第927話 団欒

「ほっほほー、かーわいいのーーぅ!」

「ふぁっふぁーーきゃぁははぁっ!」


 超ご機嫌のファロアーナちゃんを高い高いしつつ、くるりと回るセラフィラント公……この光景は、なかなか見られるものではないだろう。

 応接室に通された俺達は、ジジ馬鹿全開でファロアーナちゃんをあやし続けるセラフィラント公に少々呆れつつ、紅茶をいただいている。


 侍従の方々もほんわかと見守っているから、もしかしたらレドヴィエート様にも同じようにしているのかも。

 孫の威力、恐るべし。


 はしゃぎ過ぎたのか越領で疲れていたのか、ファロアーナちゃんはおめめを擦ってうとうと。

 すると、どこからかさささっとベビーベッドが用意され、あっという間にすやすやと寝息を立てるファロアーナちゃんにこれまたセラフィラント公はによによ。


 きっとレド様用なのだろう……セラフィラント公、孫に会う度にクルクル回っているのかも。

 面白過ぎる……

 なーんて思っていたのですが、ひとつ咳払いをして正面に腰掛けたセラフィラント公は……厳格な感じの『ご当主様』の顔に戻った。


「タクト、よく来てくれた」

「お招きありがとうございます。
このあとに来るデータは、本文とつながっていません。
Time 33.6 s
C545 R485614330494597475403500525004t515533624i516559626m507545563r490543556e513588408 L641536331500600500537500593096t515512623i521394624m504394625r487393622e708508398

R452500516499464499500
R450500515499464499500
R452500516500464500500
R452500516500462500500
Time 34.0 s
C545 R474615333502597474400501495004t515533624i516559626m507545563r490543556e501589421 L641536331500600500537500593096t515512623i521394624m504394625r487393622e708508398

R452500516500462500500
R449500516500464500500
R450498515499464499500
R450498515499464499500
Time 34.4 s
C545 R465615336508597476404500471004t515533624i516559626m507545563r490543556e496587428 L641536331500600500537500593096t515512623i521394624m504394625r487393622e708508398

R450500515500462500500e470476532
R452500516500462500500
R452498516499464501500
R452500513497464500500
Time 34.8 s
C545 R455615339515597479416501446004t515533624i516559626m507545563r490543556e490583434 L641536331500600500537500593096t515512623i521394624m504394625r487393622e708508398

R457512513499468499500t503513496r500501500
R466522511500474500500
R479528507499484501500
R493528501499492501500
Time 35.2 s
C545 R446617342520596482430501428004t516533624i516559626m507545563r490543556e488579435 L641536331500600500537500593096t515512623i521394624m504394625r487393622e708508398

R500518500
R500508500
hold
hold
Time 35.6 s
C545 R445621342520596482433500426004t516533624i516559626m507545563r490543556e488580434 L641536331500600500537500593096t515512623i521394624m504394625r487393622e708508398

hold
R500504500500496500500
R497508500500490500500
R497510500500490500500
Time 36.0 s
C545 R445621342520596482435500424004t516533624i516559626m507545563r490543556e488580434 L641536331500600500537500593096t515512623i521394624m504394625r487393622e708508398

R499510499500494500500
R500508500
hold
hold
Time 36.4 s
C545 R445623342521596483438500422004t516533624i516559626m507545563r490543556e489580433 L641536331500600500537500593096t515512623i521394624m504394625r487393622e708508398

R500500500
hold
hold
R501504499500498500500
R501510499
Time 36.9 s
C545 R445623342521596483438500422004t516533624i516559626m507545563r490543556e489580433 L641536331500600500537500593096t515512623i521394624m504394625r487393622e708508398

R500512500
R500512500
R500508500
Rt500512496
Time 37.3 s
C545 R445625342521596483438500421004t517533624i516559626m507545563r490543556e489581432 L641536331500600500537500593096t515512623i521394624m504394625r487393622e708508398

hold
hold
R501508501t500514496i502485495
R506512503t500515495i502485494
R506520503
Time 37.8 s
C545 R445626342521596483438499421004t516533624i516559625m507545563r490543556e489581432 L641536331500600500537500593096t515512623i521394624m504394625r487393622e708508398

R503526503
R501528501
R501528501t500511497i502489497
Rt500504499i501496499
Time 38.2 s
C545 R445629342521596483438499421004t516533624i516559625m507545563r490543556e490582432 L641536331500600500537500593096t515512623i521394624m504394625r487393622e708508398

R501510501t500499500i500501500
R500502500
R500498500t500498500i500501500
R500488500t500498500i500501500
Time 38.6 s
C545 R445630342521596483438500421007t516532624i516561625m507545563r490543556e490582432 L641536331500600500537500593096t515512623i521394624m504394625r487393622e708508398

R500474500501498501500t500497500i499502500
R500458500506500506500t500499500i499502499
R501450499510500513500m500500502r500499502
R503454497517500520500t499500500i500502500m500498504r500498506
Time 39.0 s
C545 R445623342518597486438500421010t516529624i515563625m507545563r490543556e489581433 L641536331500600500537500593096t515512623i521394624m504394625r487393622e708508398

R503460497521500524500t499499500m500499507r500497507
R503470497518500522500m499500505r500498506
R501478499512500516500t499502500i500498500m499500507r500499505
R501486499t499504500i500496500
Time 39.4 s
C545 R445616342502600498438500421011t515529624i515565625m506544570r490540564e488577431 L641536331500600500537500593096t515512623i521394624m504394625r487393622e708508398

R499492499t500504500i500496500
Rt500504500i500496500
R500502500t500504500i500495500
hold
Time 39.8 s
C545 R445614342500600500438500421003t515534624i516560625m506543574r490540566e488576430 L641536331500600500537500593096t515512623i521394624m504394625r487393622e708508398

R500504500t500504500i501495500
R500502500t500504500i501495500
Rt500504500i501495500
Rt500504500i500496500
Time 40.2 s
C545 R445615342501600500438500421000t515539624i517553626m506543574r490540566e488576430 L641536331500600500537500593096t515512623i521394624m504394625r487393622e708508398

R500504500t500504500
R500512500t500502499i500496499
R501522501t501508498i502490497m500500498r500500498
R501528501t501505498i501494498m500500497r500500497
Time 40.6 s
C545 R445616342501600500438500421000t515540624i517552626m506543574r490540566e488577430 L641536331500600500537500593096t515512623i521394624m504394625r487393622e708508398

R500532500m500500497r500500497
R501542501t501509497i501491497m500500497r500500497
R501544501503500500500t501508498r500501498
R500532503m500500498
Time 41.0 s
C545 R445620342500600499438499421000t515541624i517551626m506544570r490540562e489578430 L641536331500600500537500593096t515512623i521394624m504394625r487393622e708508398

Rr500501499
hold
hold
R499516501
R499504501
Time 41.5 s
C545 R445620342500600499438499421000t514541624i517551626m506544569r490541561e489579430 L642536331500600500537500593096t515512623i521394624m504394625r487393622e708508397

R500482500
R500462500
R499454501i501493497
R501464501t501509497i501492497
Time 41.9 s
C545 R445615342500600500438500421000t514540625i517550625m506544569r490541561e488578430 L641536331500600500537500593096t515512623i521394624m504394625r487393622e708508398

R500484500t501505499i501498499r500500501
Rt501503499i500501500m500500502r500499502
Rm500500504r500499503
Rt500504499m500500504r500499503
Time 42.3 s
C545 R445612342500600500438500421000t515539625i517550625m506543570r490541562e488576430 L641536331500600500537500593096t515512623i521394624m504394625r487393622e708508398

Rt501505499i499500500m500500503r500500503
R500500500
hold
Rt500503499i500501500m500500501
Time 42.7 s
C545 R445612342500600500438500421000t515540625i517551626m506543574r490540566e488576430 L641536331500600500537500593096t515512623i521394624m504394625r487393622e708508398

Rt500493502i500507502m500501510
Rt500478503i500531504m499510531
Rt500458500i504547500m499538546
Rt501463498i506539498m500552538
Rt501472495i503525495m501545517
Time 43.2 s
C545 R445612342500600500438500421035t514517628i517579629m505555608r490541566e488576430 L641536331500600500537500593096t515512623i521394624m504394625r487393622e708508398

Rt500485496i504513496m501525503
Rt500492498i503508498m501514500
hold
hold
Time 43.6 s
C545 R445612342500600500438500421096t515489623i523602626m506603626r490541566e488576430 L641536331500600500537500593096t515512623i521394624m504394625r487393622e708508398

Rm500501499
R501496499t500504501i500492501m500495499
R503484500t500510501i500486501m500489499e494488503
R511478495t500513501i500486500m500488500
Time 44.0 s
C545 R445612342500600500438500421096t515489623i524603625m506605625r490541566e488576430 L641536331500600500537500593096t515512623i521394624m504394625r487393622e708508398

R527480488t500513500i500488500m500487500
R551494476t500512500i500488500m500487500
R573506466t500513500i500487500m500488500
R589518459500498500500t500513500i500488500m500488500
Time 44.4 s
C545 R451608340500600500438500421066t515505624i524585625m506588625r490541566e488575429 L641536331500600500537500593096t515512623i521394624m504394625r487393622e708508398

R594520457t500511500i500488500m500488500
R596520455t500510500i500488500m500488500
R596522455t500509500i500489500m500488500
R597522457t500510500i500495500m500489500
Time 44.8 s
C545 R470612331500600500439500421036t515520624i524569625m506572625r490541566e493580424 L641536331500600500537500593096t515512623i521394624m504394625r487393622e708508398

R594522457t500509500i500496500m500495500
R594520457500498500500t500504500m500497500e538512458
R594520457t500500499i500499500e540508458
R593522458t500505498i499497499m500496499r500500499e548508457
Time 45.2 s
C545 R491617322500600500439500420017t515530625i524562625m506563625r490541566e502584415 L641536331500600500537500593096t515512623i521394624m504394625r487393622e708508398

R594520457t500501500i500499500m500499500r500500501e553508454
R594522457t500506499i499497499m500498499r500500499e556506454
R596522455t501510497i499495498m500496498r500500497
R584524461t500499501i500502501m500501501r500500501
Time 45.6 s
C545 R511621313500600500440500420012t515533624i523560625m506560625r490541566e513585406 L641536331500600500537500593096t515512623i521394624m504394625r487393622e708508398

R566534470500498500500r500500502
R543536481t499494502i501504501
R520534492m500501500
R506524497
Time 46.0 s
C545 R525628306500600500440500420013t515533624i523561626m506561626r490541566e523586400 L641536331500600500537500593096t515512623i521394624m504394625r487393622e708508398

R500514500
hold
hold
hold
それと、新しい礼服も……ちょっと身体に合わせて直させていただいてしまいましたが」

「うむ……以前より明らかに細くなっとるのぅ……」


 う、自分でもこの間改めてまじまじと鏡を見て、衝撃を受けたんですよ。

 真横から見た時のぺらぺら具合の衝撃たるや。


「ふぅむ、タクトの映像はなかったから、手間を掛けさせてしまったのぅ」

「え、映像……って?」


 吃驚したのは俺だけではなく、マリティエラさんも同じだったようだ。

 なんと、既にセラフィラント公はマリティエラさんとファロアーナちゃんの『礼服』まで完璧に用意していたのである。

 まぁ……ファロアーナちゃんは、式典とかには出られないんだけど。

 折角だから綺麗なおべべを作りたかった、ってことかな、お爺ちゃん。


 どうやら俺が渡した『見守りカメラ』で撮影された、マリティエラさんがファロアーナちゃんと一緒に映っているものの幾つかを、ライリクスさんが送ってきていたそうだ。

 なんだよー、妻の実家にまでこんな配慮をするとは流石ですなぁ、ライリクスさん。


「あやつ、昔からマメに手紙も寄越しての。おまえは元気だとか……まぁ、そういうことを、な」


 ちょっと忌々しげに、だけど心から感謝しているというニュアンスも感じられるセラフィラント公の言葉にマリティエラさんも感激している様子だ。

 そうだよなぁ、いくらビィクティアムさんが『いつでも結婚できるように準備していた』としても、あんなに完璧にシュリィイーレにいながらにして揃えられるなんて……思えなかったよね。


 昔のビィクティアムさん、本当に服装なんてまったく気を遣っていなかったんだし、女性の服……それも、婚姻用の礼服の『最新デザイン』を考えて、毎年のように準備し続けるなんてシュリィイーレではできなかっただろう。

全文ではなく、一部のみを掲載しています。